На бесконечно долгое мгновение воцарилась полная тишина, было слышно, как мальчик перестал дышать и простёрся ниц на каменном полу. Через несколько секунд он поднял голову, будто прислушивался, затем медленно встал и положил руку на край барки. Не отрывая глаз от золотого лица Амона, он следовал за богом, направившимся обратно через переполненную людьми колоннаду к центру зала.
Теперь бог безмятежно плыл по стихшему в ожидании залу, не пихая и не пригибая к земле своих носильщиков, и вёл рядом с собой мальчика. Все глаза были устремлены на барку, все глаза видели, как точный рывок направил мальчика прямо на Царское Место, в этот пустой круг, который теперь купался в сиянии лучей Ра.

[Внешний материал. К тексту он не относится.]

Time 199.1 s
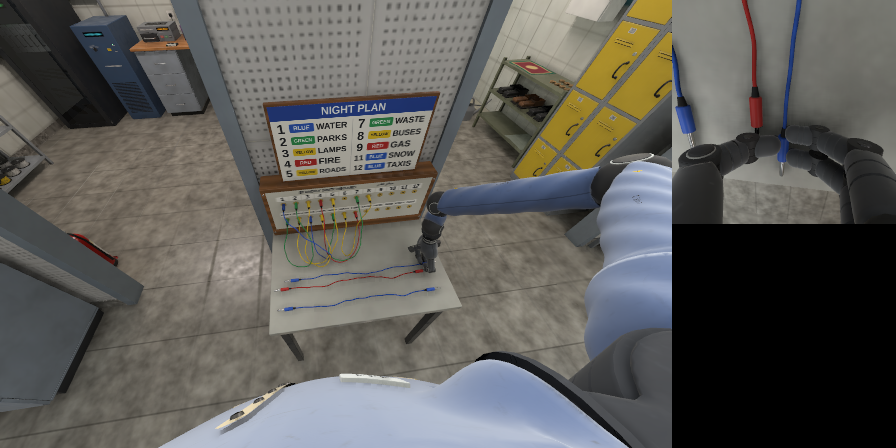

Для большинства ошеломлённых очевидцев момент, когда солнечный свет озарил золотую тесьму, обвивавшую его локон, явился именно тем моментом, когда они впервые узнали полузабытого царевича — сына Немощного. Но ни у кого из них не было никаких сомнений в том, что Амон на их глазах назвал его фараоном.
У Сенмута в момент узнавания окутывавшая мозг дымка благоговения и мистического страха резко улетучилась, сменившись холодным, скептическим озарением. Эго было чудо, не так ли? Если так, то о более своевременном чуде ему ещё не приходилось слышать. Назавтра этот мальчишка должен был принести клятвы, которые должны были сразу же сковать его и устранить с пути на целых десять лет. Сегодня, точно в нужное время, он внезапно шагнул прочь от клятв и цепей прямо на Царское Место. Это было бы поразительно, даже если бы произошло в тёмной тайне, окружавшей большинство чудес. Но ещё поразительнее то, что это чудо свершилось перед множеством свидетелей.